Second conversion

Jose de Ribera - Repentance of St Peter

Mt 11:11-15

Jesus greatly extolled the virtue of John the Baptist saying, “of all the children born of women, a greater than John the Baptist has never been seen…” John was called by God to be the last prophet that would prepare for the coming Messiah. John exhorted people to repentance, to conversion. The preparation needed was an inner change that would reject sin and embrace belief in the promises of God. This call to conversion is an essential part of the proclamation of the Kingdom, and Jesus exhorted people to “repent, and believe in the gospel”.

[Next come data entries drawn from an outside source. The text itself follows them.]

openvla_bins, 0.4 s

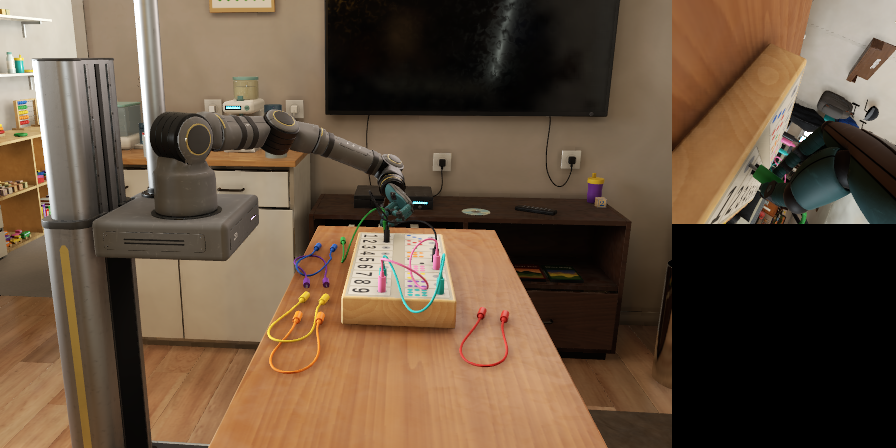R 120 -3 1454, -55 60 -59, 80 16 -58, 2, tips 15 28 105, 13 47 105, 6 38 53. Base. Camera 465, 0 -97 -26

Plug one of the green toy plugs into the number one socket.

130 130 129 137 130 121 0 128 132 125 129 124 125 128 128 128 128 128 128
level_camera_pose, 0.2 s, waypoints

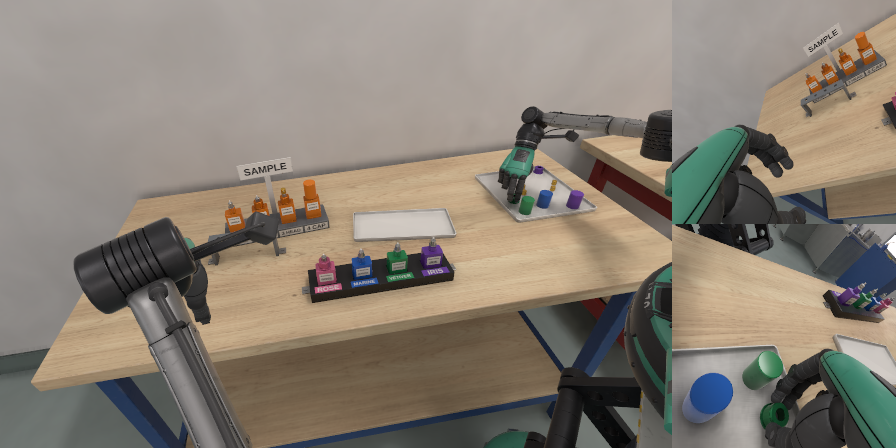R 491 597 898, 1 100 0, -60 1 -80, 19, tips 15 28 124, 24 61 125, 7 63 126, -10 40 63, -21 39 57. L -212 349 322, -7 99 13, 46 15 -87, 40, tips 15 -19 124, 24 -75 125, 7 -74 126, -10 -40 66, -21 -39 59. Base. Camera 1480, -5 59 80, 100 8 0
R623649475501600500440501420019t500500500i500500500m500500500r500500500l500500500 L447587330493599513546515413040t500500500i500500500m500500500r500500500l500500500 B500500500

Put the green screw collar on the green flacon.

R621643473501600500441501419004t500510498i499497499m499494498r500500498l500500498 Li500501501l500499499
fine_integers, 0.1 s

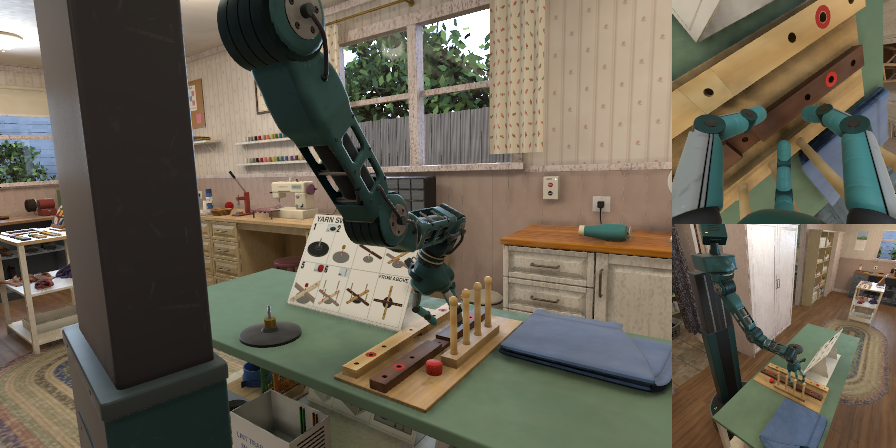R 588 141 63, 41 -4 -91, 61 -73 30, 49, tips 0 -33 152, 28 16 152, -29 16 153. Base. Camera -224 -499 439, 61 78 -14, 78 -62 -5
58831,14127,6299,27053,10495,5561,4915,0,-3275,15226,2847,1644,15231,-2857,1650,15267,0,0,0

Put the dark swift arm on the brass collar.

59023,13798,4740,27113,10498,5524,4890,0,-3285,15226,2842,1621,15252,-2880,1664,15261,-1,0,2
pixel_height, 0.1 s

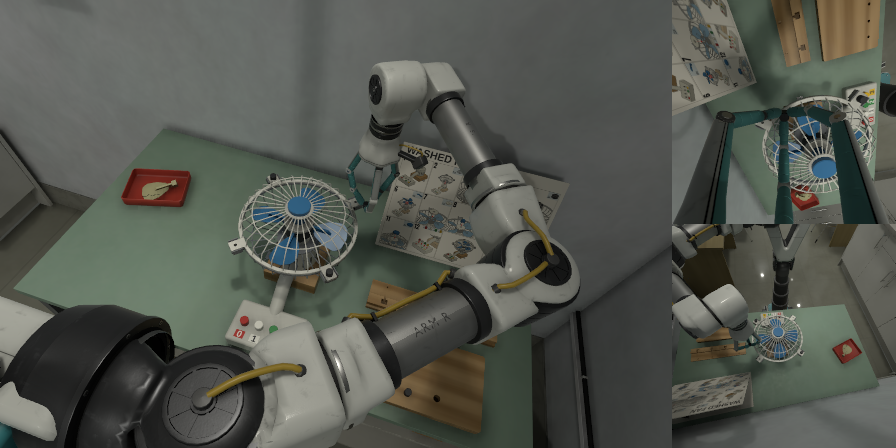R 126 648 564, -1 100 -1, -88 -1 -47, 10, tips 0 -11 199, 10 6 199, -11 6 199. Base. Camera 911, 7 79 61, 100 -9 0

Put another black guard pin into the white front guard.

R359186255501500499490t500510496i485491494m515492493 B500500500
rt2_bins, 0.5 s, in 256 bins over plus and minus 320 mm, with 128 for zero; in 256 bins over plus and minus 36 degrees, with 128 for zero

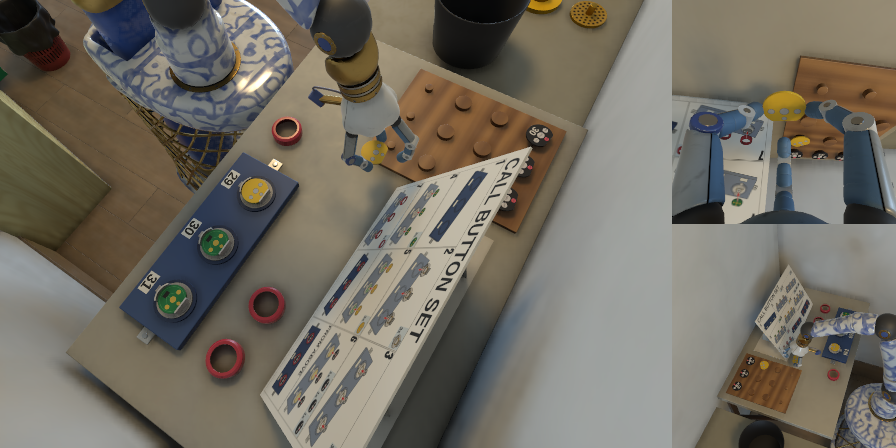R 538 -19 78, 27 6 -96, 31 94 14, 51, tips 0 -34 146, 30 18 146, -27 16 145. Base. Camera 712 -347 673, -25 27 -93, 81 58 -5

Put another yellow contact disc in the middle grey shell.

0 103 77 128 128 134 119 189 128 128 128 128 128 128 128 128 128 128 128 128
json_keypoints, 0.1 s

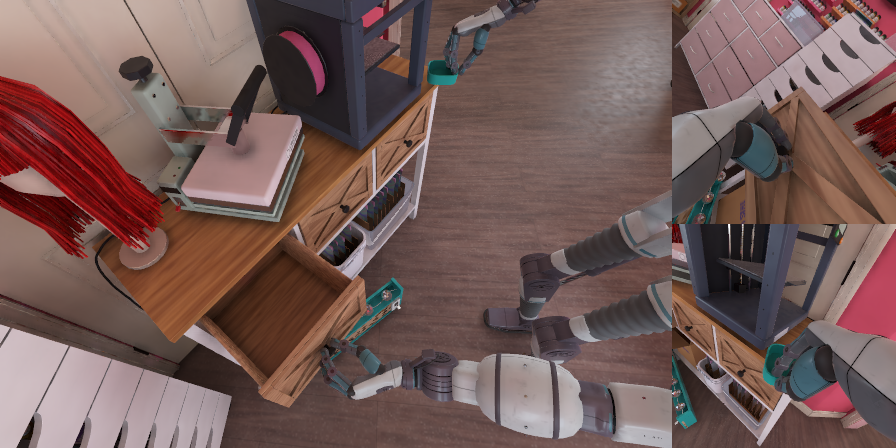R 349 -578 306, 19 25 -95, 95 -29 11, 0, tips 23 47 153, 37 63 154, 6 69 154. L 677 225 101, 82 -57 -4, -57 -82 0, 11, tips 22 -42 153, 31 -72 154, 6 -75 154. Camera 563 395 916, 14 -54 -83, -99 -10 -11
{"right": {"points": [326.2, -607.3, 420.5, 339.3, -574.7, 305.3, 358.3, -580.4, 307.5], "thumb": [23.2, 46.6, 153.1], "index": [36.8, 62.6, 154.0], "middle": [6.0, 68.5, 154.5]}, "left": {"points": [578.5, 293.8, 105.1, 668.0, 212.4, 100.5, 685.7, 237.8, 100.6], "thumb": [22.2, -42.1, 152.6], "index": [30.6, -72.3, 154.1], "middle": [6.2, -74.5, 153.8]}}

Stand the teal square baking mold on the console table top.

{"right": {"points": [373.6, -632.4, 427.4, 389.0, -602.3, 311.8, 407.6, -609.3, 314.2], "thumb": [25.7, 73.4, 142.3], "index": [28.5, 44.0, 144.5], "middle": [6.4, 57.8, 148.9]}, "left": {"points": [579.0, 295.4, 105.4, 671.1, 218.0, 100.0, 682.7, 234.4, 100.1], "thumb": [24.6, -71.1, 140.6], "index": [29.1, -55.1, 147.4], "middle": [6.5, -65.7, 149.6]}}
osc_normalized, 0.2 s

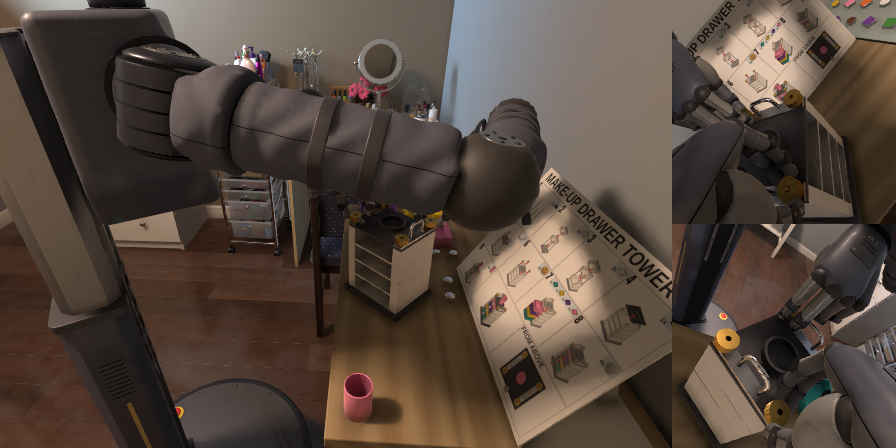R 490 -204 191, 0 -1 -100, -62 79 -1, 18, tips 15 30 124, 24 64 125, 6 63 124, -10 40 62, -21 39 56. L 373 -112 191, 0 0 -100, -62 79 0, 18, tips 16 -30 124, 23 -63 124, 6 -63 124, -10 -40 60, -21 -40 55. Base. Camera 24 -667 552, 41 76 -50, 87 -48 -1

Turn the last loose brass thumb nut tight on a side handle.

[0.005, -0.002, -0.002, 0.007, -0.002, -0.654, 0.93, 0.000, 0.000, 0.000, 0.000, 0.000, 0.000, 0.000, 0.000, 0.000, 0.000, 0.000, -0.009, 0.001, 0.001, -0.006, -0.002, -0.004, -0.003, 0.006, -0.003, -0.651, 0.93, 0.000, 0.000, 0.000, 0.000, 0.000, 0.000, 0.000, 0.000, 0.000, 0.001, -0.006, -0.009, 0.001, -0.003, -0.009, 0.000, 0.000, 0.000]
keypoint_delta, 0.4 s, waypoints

Since I left the Church of England and entered the full communion of the Catholic Church, many Catholics refer to me as a ‘convert’. Although as Abbot David explained to us at our Reception, strictly speaking converts are those who convert from one religion to another, or, from no religion to faith. We were not changing our religion; we were being reconciled with the Holy See. Our baptism was valid and good, and after accepting all the Catholic Church proposes for our belief we were then entering into full communion. That was helpful to all of us entering the Catholic Church because it didn’t feel we were denying the good things of our life in the Church of England but embracing a more complete Christian faith. It wasn’t a new faith but it was fuller, more integrated and had a bigger vision than we had known as Anglicans.

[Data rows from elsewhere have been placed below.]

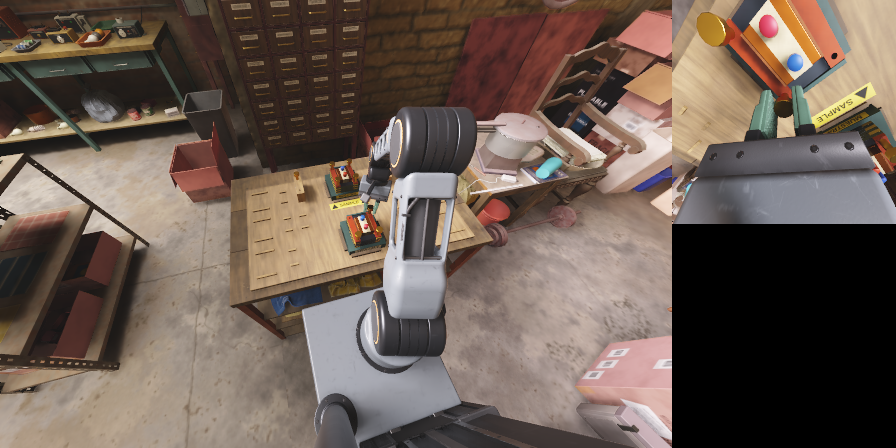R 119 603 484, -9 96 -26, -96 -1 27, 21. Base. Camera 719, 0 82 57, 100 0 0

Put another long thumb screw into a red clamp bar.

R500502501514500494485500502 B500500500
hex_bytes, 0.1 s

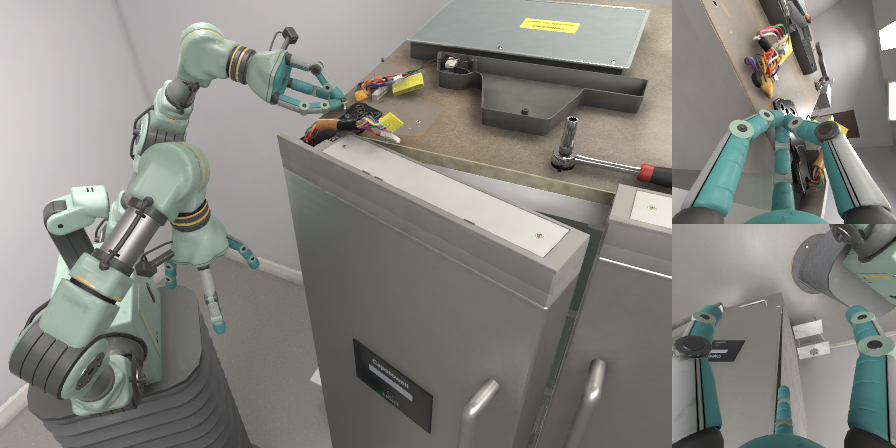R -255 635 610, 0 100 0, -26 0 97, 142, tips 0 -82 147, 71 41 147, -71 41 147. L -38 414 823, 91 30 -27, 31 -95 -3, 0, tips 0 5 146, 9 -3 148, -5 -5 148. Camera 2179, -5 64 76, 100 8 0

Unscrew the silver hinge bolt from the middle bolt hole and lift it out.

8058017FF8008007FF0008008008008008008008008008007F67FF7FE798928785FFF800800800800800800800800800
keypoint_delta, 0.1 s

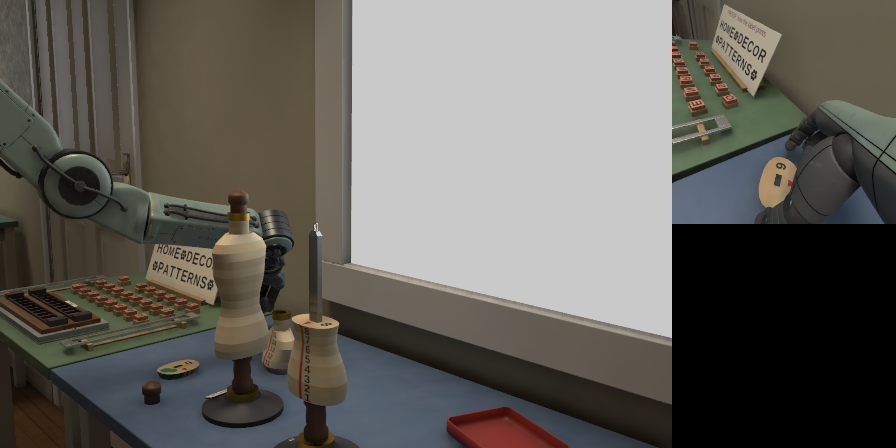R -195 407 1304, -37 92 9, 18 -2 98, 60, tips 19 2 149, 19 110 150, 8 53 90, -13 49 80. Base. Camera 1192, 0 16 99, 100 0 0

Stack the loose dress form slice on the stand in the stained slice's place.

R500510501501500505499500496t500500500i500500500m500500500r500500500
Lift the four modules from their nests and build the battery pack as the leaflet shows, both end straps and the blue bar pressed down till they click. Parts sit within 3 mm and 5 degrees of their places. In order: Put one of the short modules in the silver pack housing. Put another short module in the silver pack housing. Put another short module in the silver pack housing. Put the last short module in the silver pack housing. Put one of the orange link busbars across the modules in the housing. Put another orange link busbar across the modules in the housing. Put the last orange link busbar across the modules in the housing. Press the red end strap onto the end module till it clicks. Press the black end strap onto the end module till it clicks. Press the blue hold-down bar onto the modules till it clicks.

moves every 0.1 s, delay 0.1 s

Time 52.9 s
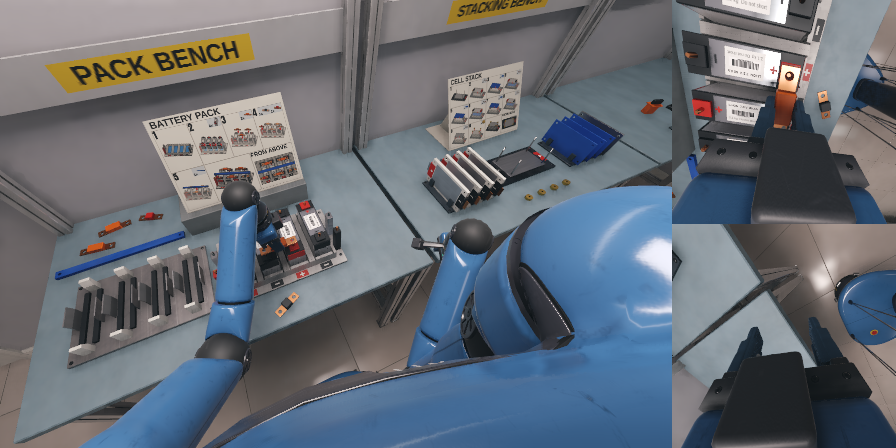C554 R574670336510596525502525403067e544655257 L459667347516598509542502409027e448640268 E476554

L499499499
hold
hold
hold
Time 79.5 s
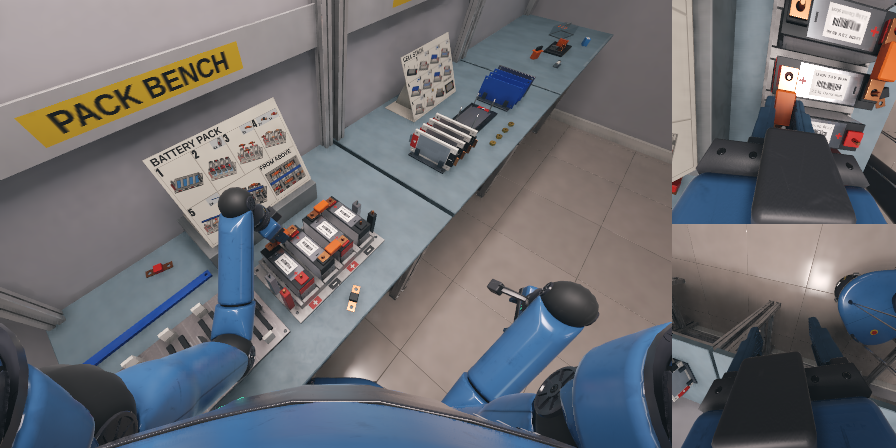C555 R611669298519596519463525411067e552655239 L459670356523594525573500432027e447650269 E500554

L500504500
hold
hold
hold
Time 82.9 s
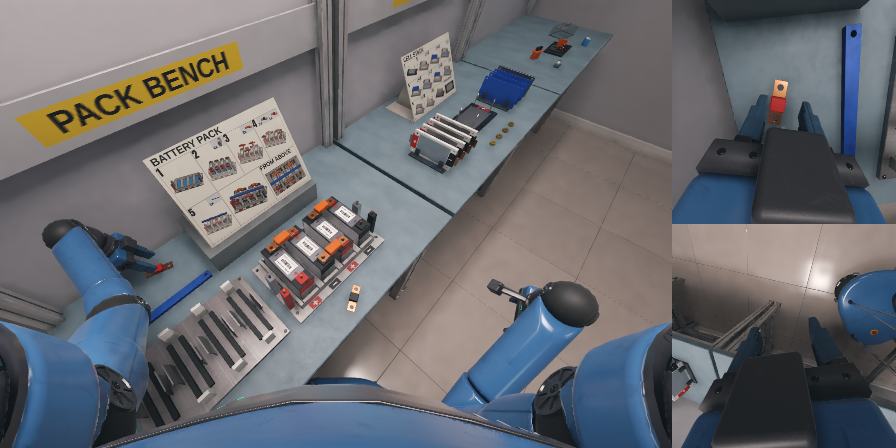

However, without contradicting what I had said about converts, there is a sense in which all Christians are converts! Christ’s call to conversion, as the Catechism says (CCC 1427-9), continues to be at play in our lives. The major conversion is our baptism. The ongoing conversion of our lives according to the gospel is what the catechism calls the second conversion. The whole Church is about this and it is an ongoing purification throughout life, and if necessary on into Purgatory. It is cooperation with the grace of Christ in His Church, and most especially through the gift of the Sacrament of Penance.

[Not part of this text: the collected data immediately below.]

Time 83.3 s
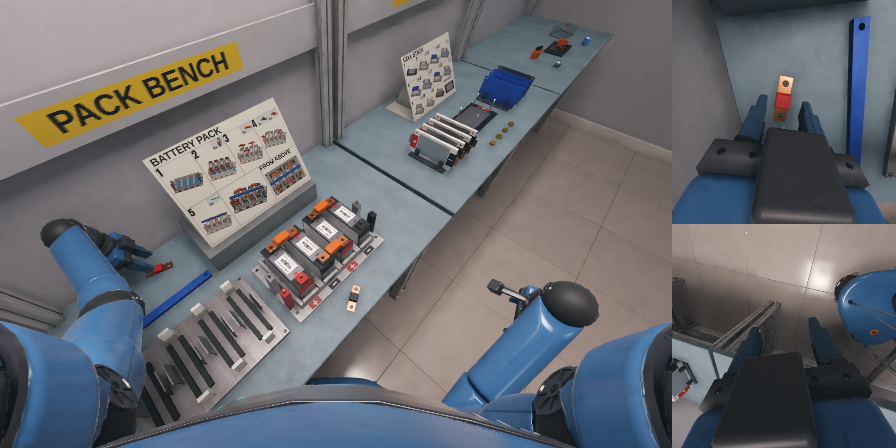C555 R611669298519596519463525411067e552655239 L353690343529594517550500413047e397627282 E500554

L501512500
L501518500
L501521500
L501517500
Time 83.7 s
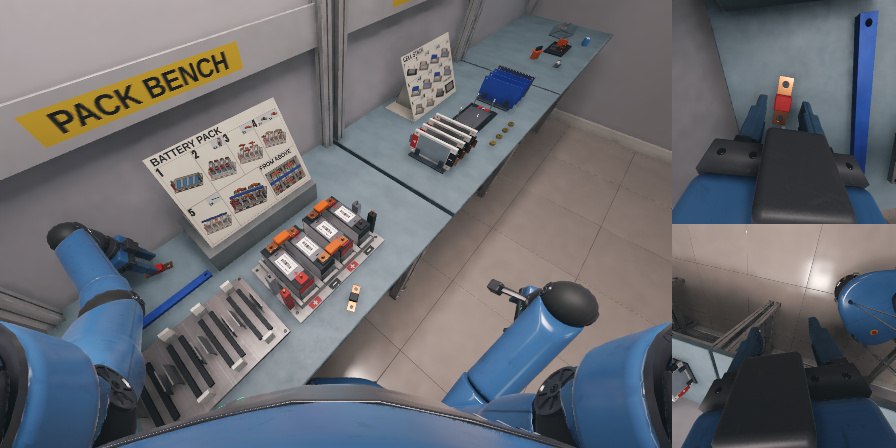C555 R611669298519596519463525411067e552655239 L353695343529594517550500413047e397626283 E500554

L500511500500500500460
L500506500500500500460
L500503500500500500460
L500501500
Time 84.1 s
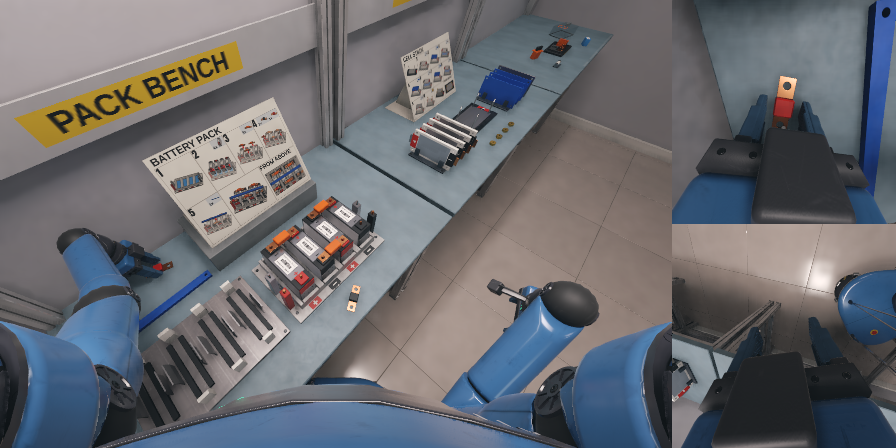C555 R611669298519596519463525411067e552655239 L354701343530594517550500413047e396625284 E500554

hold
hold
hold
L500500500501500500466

St Peter, of course, is a very good example of this. For though he had professed Jesus as His Lord and Saviour, and the Son of the Most High, yet Peter denied his Master three times. After repenting with tears, he went on to give a threefold affirmation of love for Christ.

                …there are water and tears: the water of Baptism, and the tears of repentance. St Ambrose

So in this season of Advent especially, let us hear and take to heart the exhortation to conversion. Let us make use of the gift of the Sacrament of Penance, and remember we are all, in a sense, converts!